Localization of endothelin binding sites and endothelin-like immunoreactivity in human fetal heart.

The localization of [125I]endothelin-1 ([125I]ET-1) and [125I]endothelin-3 ([125I]ET-3) binding sites, as well as ET-like immunoreactivity, was investigated in sections of human fetal heart, using in vitro autoradiographic and immunohistochemical techniques. High-affinity [125I]ET-1 binding sites showed a tissue-specific distribution pattern, with high-density binding to the atria, ventricles (77-100 amol/mm2), and cardiac valve cusps (120.6 +/- 2.6 amol/mm2).
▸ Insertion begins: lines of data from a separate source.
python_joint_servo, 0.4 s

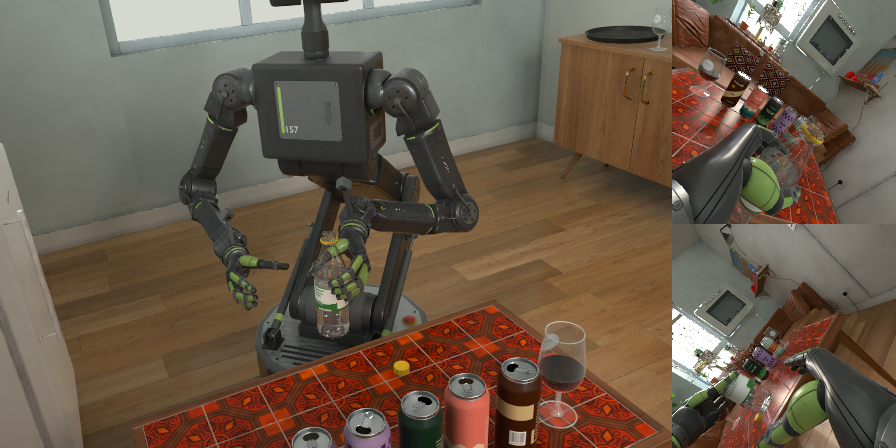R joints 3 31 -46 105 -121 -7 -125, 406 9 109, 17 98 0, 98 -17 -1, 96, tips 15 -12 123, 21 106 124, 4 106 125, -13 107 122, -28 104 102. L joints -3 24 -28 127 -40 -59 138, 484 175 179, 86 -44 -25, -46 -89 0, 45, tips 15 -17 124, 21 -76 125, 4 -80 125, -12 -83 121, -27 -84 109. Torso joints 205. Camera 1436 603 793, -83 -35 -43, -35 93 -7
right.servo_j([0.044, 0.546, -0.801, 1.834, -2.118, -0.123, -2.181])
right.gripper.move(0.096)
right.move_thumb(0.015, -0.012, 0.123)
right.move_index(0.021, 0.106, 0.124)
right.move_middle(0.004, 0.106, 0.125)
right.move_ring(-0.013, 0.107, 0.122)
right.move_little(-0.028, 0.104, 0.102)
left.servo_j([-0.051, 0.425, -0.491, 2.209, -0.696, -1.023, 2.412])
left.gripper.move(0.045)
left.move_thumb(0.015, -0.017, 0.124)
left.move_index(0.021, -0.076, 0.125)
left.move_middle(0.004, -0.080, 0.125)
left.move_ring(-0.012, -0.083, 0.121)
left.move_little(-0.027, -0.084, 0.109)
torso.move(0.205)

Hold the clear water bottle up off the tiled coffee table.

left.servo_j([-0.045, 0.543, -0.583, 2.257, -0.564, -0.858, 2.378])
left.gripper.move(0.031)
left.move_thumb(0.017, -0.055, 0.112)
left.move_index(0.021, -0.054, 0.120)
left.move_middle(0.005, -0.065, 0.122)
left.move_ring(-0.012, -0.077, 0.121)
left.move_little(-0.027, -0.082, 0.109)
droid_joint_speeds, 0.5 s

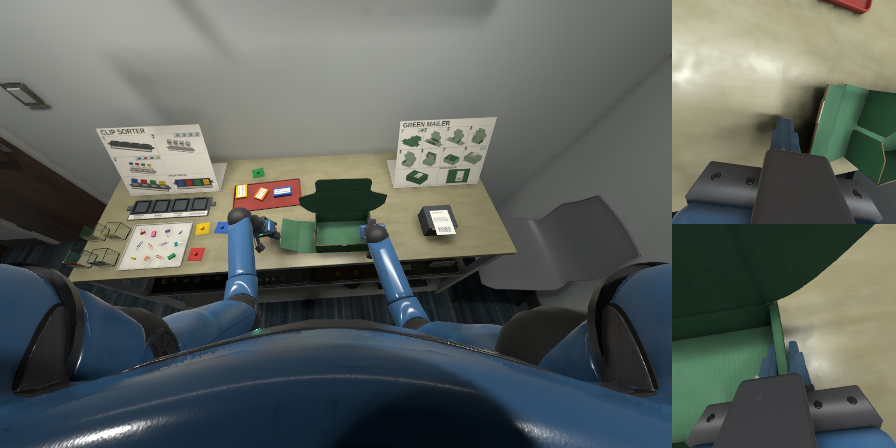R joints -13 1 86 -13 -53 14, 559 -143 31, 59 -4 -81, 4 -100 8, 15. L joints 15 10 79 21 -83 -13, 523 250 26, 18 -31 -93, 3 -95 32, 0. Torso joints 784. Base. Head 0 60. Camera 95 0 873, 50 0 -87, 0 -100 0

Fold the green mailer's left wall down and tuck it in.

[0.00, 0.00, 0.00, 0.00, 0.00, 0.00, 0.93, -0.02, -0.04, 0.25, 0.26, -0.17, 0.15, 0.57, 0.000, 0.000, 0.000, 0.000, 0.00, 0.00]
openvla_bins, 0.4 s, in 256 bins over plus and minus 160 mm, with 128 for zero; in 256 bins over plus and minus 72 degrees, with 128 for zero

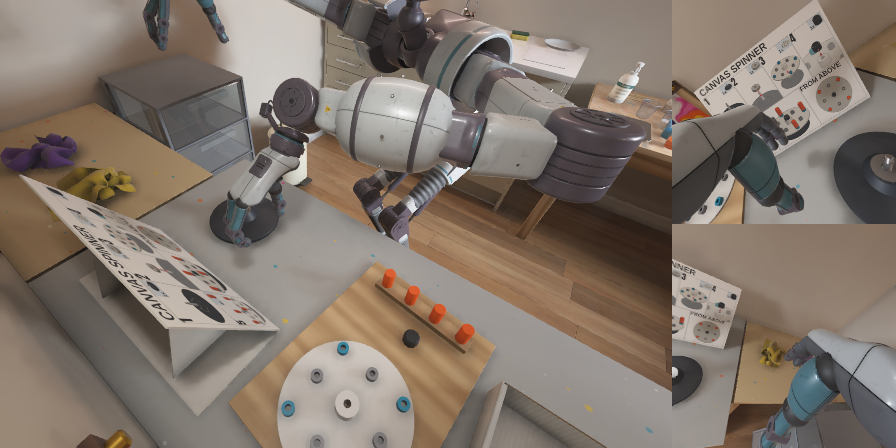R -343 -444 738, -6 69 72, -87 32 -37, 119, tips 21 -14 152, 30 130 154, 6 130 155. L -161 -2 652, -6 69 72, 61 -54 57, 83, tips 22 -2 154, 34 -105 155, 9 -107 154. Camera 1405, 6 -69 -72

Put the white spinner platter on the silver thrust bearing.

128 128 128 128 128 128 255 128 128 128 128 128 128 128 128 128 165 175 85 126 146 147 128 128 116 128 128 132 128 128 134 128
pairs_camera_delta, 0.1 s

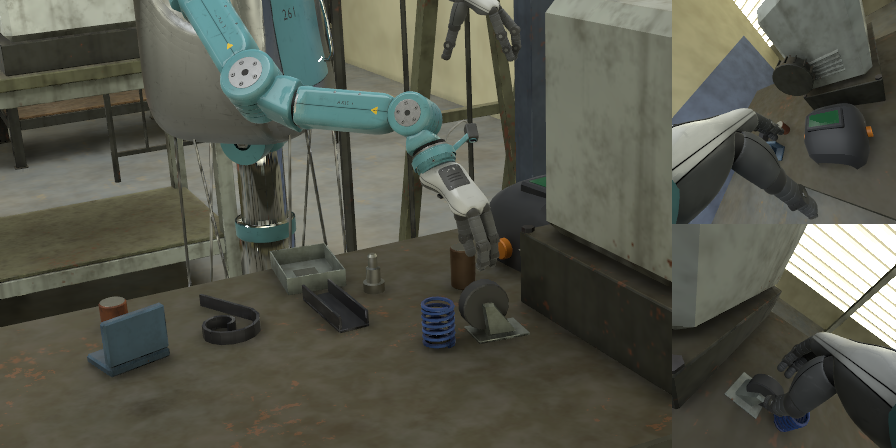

Specific high-density binding of [125I]ET-3 was also exhibited on valve cusps (143.2 +/- 2 amol/mm2), whereas a much lower density of binding was displayed on atria and ventricles (10-15 amol/mm2). Microautoradiographic examination demonstrated binding sites on the wall of the aorta, pulmonary and coronary arteries, myocardium, ventricular conduction system, endocardium, and endothelial lining of valve cusps. Regional differences in the density and affinity of ET binding sites suggest that subpopulations of receptors are present in the human fetal heart. ET-like immunoreactivity was localized to a heterogeneous population of endothelial, endocardial, and epicardial mesothelial cells. The concordant localization of specific binding sites and ET-like immunoreactive cells indicates that locally released peptide might have a paracrine or autocrine role, possibly influencing cardiovascular development and function.